TS-CAM: Token Semantic Coupled Attention Map for Weakly Supervised Object Localization (2103.14862v5)

Abstract: Weakly supervised object localization (WSOL) is a challenging problem when given image category labels but requires to learn object localization models. Optimizing a convolutional neural network (CNN) for classification tends to activate local discriminative regions while ignoring complete object extent, causing the partial activation issue. In this paper, we argue that partial activation is caused by the intrinsic characteristics of CNN, where the convolution operations produce local receptive fields and experience difficulty to capture long-range feature dependency among pixels. We introduce the token semantic coupled attention map (TS-CAM) to take full advantage of the self-attention mechanism in visual transformer for long-range dependency extraction. TS-CAM first splits an image into a sequence of patch tokens for spatial embedding, which produce attention maps of long-range visual dependency to avoid partial activation. TS-CAM then re-allocates category-related semantics for patch tokens, enabling each of them to be aware of object categories. TS-CAM finally couples the patch tokens with the semantic-agnostic attention map to achieve semantic-aware localization. Experiments on the ILSVRC/CUB-200-2011 datasets show that TS-CAM outperforms its CNN-CAM counterparts by 7.1%/27.1% for WSOL, achieving state-of-the-art performance.

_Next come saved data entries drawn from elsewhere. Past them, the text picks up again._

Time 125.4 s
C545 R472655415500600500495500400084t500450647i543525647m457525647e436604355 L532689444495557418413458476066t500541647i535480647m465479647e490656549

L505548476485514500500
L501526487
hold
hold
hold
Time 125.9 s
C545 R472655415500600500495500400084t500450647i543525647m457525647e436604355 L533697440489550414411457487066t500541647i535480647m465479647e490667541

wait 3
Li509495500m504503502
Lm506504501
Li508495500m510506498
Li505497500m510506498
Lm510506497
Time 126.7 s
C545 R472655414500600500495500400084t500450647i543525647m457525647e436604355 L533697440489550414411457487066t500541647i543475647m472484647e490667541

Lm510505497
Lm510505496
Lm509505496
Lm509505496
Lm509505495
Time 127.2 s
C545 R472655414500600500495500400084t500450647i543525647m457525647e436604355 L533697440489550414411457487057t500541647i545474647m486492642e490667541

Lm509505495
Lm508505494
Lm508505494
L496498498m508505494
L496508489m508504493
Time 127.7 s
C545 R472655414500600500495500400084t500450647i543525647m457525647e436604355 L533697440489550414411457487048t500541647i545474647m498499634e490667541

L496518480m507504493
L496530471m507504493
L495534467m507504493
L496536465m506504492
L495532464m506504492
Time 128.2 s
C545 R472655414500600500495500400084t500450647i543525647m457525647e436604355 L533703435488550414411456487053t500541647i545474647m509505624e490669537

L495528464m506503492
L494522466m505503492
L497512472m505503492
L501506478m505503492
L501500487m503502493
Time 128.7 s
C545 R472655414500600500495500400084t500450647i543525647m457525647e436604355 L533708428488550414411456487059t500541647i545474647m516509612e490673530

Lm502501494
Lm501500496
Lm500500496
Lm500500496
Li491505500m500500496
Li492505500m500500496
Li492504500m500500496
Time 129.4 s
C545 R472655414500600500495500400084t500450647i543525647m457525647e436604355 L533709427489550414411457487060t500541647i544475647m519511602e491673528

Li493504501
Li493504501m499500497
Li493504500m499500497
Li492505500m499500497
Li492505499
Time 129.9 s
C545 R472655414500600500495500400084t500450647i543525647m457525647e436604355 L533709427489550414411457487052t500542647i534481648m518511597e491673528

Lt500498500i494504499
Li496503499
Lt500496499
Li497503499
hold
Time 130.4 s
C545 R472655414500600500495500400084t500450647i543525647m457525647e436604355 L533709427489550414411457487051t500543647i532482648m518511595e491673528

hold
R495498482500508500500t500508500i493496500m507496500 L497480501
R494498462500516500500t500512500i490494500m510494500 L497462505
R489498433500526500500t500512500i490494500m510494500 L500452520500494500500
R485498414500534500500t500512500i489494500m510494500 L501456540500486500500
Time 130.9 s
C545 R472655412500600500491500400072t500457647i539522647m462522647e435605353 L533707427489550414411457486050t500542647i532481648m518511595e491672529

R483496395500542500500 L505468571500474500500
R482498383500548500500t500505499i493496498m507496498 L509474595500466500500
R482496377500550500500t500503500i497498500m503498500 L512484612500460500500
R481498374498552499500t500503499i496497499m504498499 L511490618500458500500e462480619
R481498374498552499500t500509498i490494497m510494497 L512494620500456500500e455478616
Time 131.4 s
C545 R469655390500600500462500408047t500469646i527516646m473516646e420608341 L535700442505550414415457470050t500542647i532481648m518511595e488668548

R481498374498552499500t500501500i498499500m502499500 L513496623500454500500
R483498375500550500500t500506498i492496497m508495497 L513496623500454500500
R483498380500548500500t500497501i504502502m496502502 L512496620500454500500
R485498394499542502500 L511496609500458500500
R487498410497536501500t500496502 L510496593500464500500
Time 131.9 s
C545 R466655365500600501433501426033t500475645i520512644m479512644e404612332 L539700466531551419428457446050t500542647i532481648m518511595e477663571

• The paper introduces TS-CAM, a novel approach that overcomes CNN limitations by reallocating semantic information to every image patch token.
• The method couples semantic-aware maps with attention mechanisms to capture complete object extents in weakly supervised localization.
• Experimental results on ILSVRC and CUB datasets demonstrate significant performance gains, outperforming CNN-based methods by up to 27.1%.

Overview of TS-CAM: Token Semantic Coupled Attention Map for Weakly Supervised Object Localization

The paper presents a novel approach titled "TS-CAM: Token Semantic Coupled Attention Map," addressing critical challenges in Weakly Supervised Object Localization (WSOL). WSOL is tasked with learning object localization models using only image-level annotations. Conventional convolutional neural networks (CNNs) suffer from the partial activation issue, where only local discriminative regions are highlighted, missing the full object extent. This paper argues that this limitation is intrinsic to CNNs due to their inability to capture long-range dependencies among features.

Methodology

The proposed TS-CAM leverages the power of the visual transformer’s self-attention mechanism to overcome this limitation. The method comprises several stages:

1. Image Tokenization: The image is decomposed into a sequence of patch tokens for spatial embedding. This step is foundational in enabling long-range dependency extraction inherent to the transformer architecture.
2. Semantic Re-allocation: Contrary to visual transformers, where the class token is the focus of semantic information, TS-CAM reallocates semantics to each patch token, allowing them to be aware of object categories.
3. Attention and Semantic Coupling: The final stage introduces a coupling of semantic-aware map derived from patch tokens with a semantic-agnostic attention map. This coupling produces comprehensive localization maps capable of identifying complete object extents.

Experimental Results

Using the ILSVRC and CUB-200-2011 datasets, TS-CAM achieves substantial improvements over previous CNN-based approaches. It specifically outperforms the CNN-CAM counterparts by 7.1% on ILSVRC and 27.1% on CUB, establishing a new baseline in WSOL tasks. The paper reveals the effectiveness of TS-CAM in providing more accurate and complete localization compared to existing methods.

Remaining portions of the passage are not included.